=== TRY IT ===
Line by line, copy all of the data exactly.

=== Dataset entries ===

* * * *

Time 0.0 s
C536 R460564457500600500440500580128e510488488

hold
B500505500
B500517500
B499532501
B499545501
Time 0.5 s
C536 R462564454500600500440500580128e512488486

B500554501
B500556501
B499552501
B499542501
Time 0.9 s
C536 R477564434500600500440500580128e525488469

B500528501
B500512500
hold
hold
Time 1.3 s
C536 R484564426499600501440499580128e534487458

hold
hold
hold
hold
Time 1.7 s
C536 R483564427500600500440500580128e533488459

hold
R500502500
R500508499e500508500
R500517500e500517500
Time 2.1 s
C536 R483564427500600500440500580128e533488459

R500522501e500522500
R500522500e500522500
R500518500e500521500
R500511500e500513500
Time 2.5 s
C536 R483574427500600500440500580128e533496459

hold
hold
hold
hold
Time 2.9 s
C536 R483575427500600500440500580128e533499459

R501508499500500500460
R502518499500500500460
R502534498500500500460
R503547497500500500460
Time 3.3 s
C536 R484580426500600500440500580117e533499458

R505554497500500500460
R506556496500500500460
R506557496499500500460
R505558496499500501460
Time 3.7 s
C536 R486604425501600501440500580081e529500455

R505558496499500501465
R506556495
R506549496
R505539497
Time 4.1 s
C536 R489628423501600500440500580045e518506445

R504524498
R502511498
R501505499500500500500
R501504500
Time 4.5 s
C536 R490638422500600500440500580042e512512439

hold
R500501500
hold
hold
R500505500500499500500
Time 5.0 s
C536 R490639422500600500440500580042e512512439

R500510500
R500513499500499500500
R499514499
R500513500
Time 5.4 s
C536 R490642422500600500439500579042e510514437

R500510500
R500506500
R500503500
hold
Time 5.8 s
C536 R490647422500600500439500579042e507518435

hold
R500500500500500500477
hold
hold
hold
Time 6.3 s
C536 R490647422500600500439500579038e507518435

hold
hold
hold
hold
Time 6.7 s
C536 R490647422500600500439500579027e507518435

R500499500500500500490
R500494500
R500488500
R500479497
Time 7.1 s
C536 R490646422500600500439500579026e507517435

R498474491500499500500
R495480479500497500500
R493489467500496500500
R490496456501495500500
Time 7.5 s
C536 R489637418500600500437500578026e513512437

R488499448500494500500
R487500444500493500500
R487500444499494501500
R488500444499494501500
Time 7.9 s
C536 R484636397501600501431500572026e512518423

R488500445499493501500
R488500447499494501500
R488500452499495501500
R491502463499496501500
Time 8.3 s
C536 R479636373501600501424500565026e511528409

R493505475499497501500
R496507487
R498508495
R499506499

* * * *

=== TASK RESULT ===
Time 0.0 s
C536 R460564457500600500440500580128e510488488

hold
B500505500
B500517500
B499532501
B499545501
Time 0.5 s
C536 R462564454500600500440500580128e512488486

B500554501
B500556501
B499552501
B499542501
Time 0.9 s
C536 R477564434500600500440500580128e525488469

B500528501
B500512500
hold
hold
Time 1.3 s
C536 R484564426499600501440499580128e534487458

hold
hold
hold
hold
Time 1.7 s
C536 R483564427500600500440500580128e533488459

hold
R500502500
R500508499e500508500
R500517500e500517500
Time 2.1 s
C536 R483564427500600500440500580128e533488459

R500522501e500522500
R500522500e500522500
R500518500e500521500
R500511500e500513500
Time 2.5 s
C536 R483574427500600500440500580128e533496459

hold
hold
hold
hold
Time 2.9 s
C536 R483575427500600500440500580128e533499459

R501508499500500500460
R502518499500500500460
R502534498500500500460
R503547497500500500460
Time 3.3 s
C536 R484580426500600500440500580117e533499458

R505554497500500500460
R506556496500500500460
R506557496499500500460
R505558496499500501460
Time 3.7 s
C536 R486604425501600501440500580081e529500455

R505558496499500501465
R506556495
R506549496
R505539497
Time 4.1 s
C536 R489628423501600500440500580045e518506445

R504524498
R502511498
R501505499500500500500
R501504500
Time 4.5 s
C536 R490638422500600500440500580042e512512439

hold
R500501500
hold
hold
R500505500500499500500
Time 5.0 s
C536 R490639422500600500440500580042e512512439

R500510500
R500513499500499500500
R499514499
R500513500
Time 5.4 s
C536 R490642422500600500439500579042e510514437

R500510500
R500506500
R500503500
hold
Time 5.8 s
C536 R490647422500600500439500579042e507518435

hold
R500500500500500500477
hold
hold
hold
Time 6.3 s
C536 R490647422500600500439500579038e507518435

hold
hold
hold
hold
Time 6.7 s
C536 R490647422500600500439500579027e507518435

R500499500500500500490
R500494500
R500488500
R500479497
Time 7.1 s
C536 R490646422500600500439500579026e507517435

R498474491500499500500
R495480479500497500500
R493489467500496500500
R490496456501495500500
Time 7.5 s
C536 R489637418500600500437500578026e513512437

R488499448500494500500
R487500444500493500500
R487500444499494501500
R488500444499494501500
Time 7.9 s
C536 R484636397501600501431500572026e512518423

R488500445499493501500
R488500447499494501500
R488500452499495501500
R491502463499496501500
Time 8.3 s
C536 R479636373501600501424500565026e511528409

R493505475499497501500
R496507487
R498508495
R499506499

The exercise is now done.